Financial & competing interests disclosure
This work was supported by Bristol Myers Squibb. IQVIA received funding from Bristol Myers Squibb to perform the data analyses planned in the study protocol. J B Sørensen has received speaker fees from Bristol Myers Squibb. P Horvat, M Rosenlund, A Mette Kejs and D Patel were employees of IQVIA at the time of this study. A Juarez-Garcia, M J Daumont, J R Penrod and J C O’Donnell are employees of Bristol Myers Squibb. A Juarez-Garcia and J R Penrod report stock ownership in Bristol Myers Squibb. L Lacoin is an employee of Epi-Fit and was contracted (paid) as a consultant by Bristol Myers Squibb to support the I-O Optimise initiative. O T Brustugun received honoraria from AstraZeneca, Bristol Myers Squibb, Boehringer Ingelheim, Eli Lilly, MSD, Novartis, Pfizer, Pierre Fabre, Roche and Takeda, and research funding from Pfizer, AstraZeneca, Roche, GlaxoSmithKline and Boehringer Ingelheim.
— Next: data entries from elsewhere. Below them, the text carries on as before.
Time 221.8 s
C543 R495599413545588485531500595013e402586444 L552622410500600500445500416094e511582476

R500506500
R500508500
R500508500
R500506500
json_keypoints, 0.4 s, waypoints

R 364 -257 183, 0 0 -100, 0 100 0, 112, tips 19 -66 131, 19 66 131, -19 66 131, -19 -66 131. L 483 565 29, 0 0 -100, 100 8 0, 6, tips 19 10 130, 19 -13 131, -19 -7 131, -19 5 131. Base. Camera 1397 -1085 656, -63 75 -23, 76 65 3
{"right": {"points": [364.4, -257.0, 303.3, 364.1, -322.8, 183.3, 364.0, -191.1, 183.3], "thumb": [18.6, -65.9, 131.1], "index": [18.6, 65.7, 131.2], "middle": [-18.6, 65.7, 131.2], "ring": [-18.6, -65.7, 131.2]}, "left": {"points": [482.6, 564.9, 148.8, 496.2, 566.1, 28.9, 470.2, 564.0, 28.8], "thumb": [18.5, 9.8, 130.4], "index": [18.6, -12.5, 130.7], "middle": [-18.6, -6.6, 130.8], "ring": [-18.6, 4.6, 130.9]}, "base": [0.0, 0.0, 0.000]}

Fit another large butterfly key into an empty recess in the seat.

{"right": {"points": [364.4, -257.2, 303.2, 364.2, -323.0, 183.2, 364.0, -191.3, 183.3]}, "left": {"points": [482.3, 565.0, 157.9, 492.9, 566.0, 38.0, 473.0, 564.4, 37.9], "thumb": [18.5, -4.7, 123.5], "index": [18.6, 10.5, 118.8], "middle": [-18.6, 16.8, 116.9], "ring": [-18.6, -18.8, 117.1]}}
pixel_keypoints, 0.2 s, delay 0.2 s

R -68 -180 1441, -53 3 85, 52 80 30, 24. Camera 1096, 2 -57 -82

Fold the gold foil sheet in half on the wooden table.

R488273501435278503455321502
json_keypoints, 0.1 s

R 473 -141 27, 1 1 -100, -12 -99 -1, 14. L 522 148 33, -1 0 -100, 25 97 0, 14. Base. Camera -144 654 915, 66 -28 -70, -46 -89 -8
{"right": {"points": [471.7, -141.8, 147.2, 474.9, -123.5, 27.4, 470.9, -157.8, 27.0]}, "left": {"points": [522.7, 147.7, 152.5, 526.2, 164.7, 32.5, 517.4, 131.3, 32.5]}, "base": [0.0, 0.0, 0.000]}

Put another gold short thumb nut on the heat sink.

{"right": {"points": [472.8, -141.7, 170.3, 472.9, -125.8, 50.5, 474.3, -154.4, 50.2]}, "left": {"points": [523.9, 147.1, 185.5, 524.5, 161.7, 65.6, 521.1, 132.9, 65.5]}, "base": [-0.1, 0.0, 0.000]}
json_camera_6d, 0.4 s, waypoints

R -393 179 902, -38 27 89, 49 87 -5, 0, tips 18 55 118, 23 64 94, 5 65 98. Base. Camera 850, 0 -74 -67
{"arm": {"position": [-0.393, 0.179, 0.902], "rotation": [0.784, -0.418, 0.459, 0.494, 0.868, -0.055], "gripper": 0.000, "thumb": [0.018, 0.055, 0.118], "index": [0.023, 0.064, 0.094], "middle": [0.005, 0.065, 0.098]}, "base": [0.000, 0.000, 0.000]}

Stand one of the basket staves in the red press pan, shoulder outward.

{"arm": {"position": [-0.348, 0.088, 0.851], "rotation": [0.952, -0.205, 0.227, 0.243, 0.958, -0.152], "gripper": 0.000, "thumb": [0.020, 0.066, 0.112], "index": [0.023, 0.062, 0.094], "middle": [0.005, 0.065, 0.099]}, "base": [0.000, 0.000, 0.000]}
S Ekman is employed by an institution that was remunerated by Bristol Myers Squibb for this study. The authors have no other relevant affiliations or financial involvement with any organization or entity with a financial interest in or financial conflict with the subject matter or materials discussed in the manuscript apart from those disclosed.
Professional writing and editorial assistance were provided by B Landry of Parexel, funded by Bristol Myers Squibb.
Ethical conduct of research
The overall SCAN-LEAF study (NCT02839629) was conducted in accordance with International Society for Pharmacoepidemiology Guidelines for Good Epidemiology Practices and the Declaration of Helsinki. The SCAN-LEAF retrospective observational study adhered to the laws and regulatory requirements of all participating countries; as it used pseudonymized patient data from national registries, informed consent was not applicable.